Philip Niles, MD, MBA; Jim Kenney, RPh, MBA; and Nicholas G. Anderson, MD, discuss the clinical and economic implications of a delay in therapy for wet AMD and DME.
Jim Kenney, RPh, MBA: What are the clinical and economic implications of a delay in therapy for wet AMD [age-related macular degeneration]? If we’ve got this step in place or a requirement to get a special approval, that obviously can delay therapy. What’s the potential long-term impact, clinical and economical, in this population?

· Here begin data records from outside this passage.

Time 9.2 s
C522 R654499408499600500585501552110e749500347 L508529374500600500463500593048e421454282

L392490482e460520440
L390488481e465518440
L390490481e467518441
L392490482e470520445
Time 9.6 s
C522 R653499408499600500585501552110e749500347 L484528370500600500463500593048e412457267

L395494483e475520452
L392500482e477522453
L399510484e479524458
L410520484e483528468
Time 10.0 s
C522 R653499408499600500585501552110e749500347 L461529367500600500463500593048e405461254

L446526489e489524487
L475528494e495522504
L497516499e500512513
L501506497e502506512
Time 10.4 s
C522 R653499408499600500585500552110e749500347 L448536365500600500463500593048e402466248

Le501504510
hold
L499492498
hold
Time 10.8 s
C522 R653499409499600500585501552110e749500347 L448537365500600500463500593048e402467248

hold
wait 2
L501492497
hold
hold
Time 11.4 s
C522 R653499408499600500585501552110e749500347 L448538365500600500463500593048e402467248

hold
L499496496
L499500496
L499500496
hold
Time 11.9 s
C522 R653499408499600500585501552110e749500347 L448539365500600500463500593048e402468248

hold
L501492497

Philip Niles, MD, MBA: The clinical and economic impacts of a delay in care for wet macular degeneration are huge and oftentimes irreversible. If a patient starts forming what we call subretinal fibrosis or scar tissue where they used to have a blood vessel, you can’t fix that. So for us, I think the key thing is having the patient come into the office once their symptoms start. That’s really the most important thing. With the advent of home monitoring tools, this might be a bit more possible going forward. Another thing I think about with delay in therapy is matching the right medication to the proper patient. For instance, right now in our field, there are some physicians who will start doing injections even if they’re not retina specialists, but they’ll only use 1 medication, as opposed to what Dr. Anderson was talking about, using all 4 medications to find the best fit for the patient. Then if that 1 medication isn’t working well for a while, then they often get referred to a retina specialist. That delay in getting to the right thing oftentimes requires them to need more treatments down the road of a more expensive medication. That tremendously increases costs, I would say. But the big thing, just like with any condition, is early detection leads to better outcomes.

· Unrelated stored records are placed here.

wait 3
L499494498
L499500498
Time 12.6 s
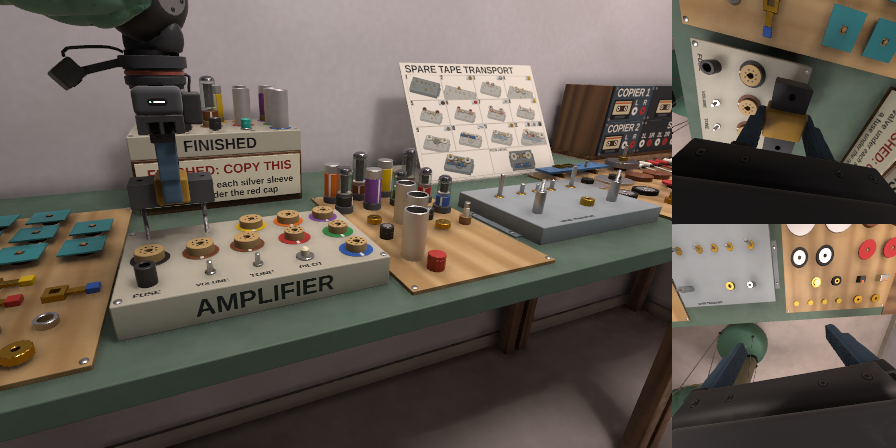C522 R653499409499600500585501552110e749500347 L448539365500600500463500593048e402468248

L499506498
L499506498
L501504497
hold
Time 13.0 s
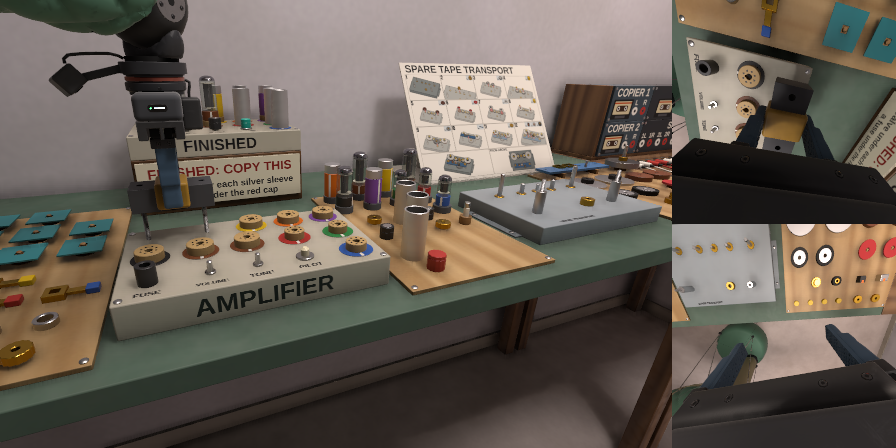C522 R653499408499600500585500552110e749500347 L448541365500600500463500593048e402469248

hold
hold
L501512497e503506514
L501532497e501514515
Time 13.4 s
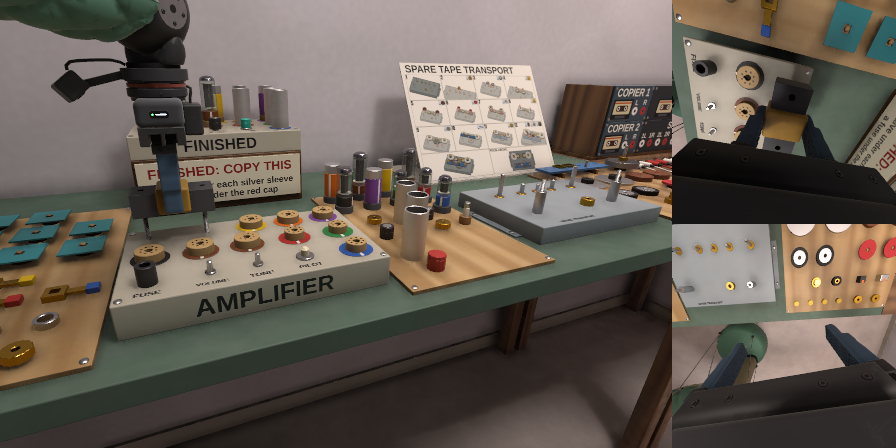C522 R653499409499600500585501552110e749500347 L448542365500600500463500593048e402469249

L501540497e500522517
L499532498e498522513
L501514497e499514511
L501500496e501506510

Nicholas G. Anderson, MD: I think we unfortunately had a very interesting real-world trial several years ago with the advent of the COVID-19 epidemic. We saw so many patients who were not coming in for treatment, understandably. Many physicians actually closed their practices altogether. Many patients understandably were concerned about coming in, and unfortunately as the pandemic progressed and we started to see patients trickling back in who had missed some treatments, we saw many very unfortunate instances of severe hemorrhaging in the macula that resulted in permanent vision loss. And unfortunately, the patients would say, “Hey, I’m back, I’m ready to resume therapy. I’m anticipating my vision will get right back to where it was in February,” and that is just not the case. If a patient has significant progression, the majority of the time you can’t make that back again. And we tragically saw the results of that with the advent of the pandemic a few years ago.

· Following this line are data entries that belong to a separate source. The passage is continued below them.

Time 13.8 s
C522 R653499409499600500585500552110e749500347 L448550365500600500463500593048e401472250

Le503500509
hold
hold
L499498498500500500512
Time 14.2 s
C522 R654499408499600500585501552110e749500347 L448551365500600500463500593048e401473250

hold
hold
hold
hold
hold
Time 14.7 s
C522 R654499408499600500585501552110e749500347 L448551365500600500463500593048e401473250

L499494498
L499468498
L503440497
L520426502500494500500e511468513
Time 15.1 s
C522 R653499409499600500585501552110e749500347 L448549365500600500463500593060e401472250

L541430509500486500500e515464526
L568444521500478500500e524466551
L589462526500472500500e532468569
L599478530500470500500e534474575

Philip Niles, MD, MBA: It hurts to see that, doesn’t it?
Nicholas G. Anderson, MD: It’s very painful. It’s very painful.
Jim Kenney, RPh, MBA: We saw that across the industry. You saw the significant reduction in expense at the health plan level, which generated some reimbursement of premiums per the medical loss ratio requirements of the ACA [Affordable Care Act]. So clearly the plans weren’t spending money on patient treatments because the patients couldn’t get in to get treated. And that was broadly across all different indications. We hear that in the oncology space, a lot of significant oncology progression in patients who weren’t able to get in for treatment. I think that’s a great point, and something you can see and document, the progression in patients who were treated regularly and then you stop treatment. You can really appreciate the loss of vision when that happens.
Nicholas G. Anderson, MD: We certainly don’t want to be penny-wise and pound-foolish, but what we see, not uncommonly, especially in the patients with diabetic macular edema, for example, is if they’re not being treated adequately, then the vision starts to get worse. Oftentimes we’ll get to the point where they can no longer draw up their insulin or administer their insulin appropriately. So the loss of vision that we see due to inadequate treatment leads to worsening systemic health outcomes. It tends to feed itself, unfortunately.
Jim Kenney, RPh, MBA: This was a great conversation.